Face aux manifestations des représentants des Transporteurs en douane de Kasumbalesa, opposés à l’installation de Mardini Transit, le leadership de cette entreprise a brisé le silence afin d’éclairer la lanterne de l’opinion publique sur ses nobles missions à la frontière de Kasumbalesa-Mokambo-Sakania, ainsi que d’autres frontières de la République démocratique du Congo.
Par l’entremise de Nico Kaja, son Directeur-Général adjoint, Mardini Transit s’inscrit en faux contre les allégations mensongères distillées contre ses activités par certaines personnes.
Répondant aux bruits d' »empiètement » des tâches des autres dans ses attributions, à l’exemple des représentants des Transporteurs en douane, Nico Kaja déclare que ce sont des simples spéculations qui n’ont rien à avoir avec les tâches des uns et des autres à la douane.
Mardini Transit, en effet, est un agent du secteur de transporteur qui a son agrément et s’occupe de l’enregistrement au registre de la douane des informations relatives aux cargaisons, notamment l’origine, la qualité, la quantité et toutes les informations relatives à l’armement vias SYDONIA, S ONE, etc. » Le travail de Mardini Transit Logistic n’a rien à avoir avec le travail des représentants des Transporteurs en douane et n’entre même pas en collusion avec les tâches dévolues aux représentants des Transporteurs en douane. C’est un travail complémentaire, les représentants des Transporteurs en douane continueront à faire leur travail comme d’habitude, car nous, nous faisons le travail de Bureau, qui consiste à prendre les informations des cargaisons, les inscrire dans les registres de la douane. Nous ne faisons pas un travail de terrain comme représentants des Transporteurs en douane », souligne-t-il.
Comprenant la colère exprimée par les représentants des Transporteurs en douane de Kasumbalesa, Nico Kaja accorde la chance au « Dialogue » pour une solution adéquate.

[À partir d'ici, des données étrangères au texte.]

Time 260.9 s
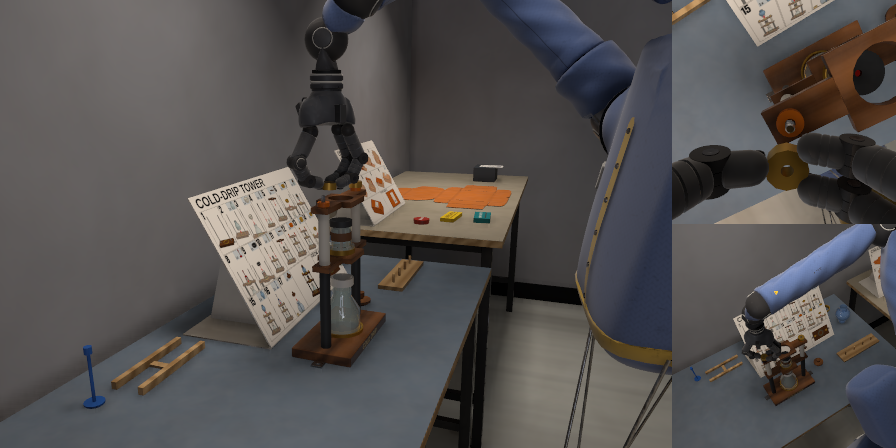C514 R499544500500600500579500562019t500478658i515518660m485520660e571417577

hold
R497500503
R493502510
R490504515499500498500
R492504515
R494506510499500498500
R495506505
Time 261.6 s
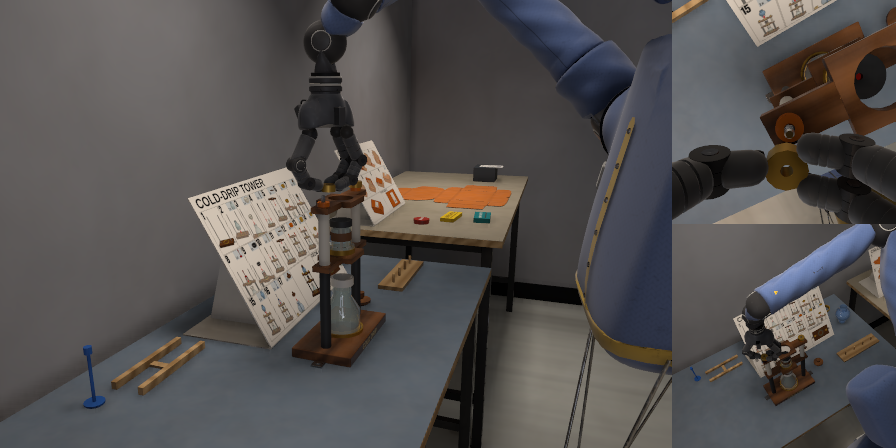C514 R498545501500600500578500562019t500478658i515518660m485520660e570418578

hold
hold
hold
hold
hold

Retenons que Mardini Transit est une société congolaise opérationnelle depuis plus de 20 ans dans le domaine de logistique portuaire en RD Congo.
C’est un Agent maritime et terrestre agréé et respectueux des lois de la République organisant ce secteur rigoureusement constitué depuis janvier 1920. » C’est plus vieux que nos parents. La loi compétant celle de 1920 est de 1931 relative aux responsabilités du transporteur. Ensuite le décret-loi de 1939 sur le transport et fausse déclaration. Puis vint l’ordonnance-loi de 1949 portant organisation de la douane. Ces instruments juridiques ont été pondus par nos père dans l’objectif de mieux organiser ce secteur porteur d’assiettes fiscales du Trésor national », a-t-il relaté, avant de conclure que c’est le même esprit qui a poussé l’État à doter ce secteur d’un cadre organisationnel solide et étendu. D’où les maîtres-mots : Sécurité, Recettes et Organisation.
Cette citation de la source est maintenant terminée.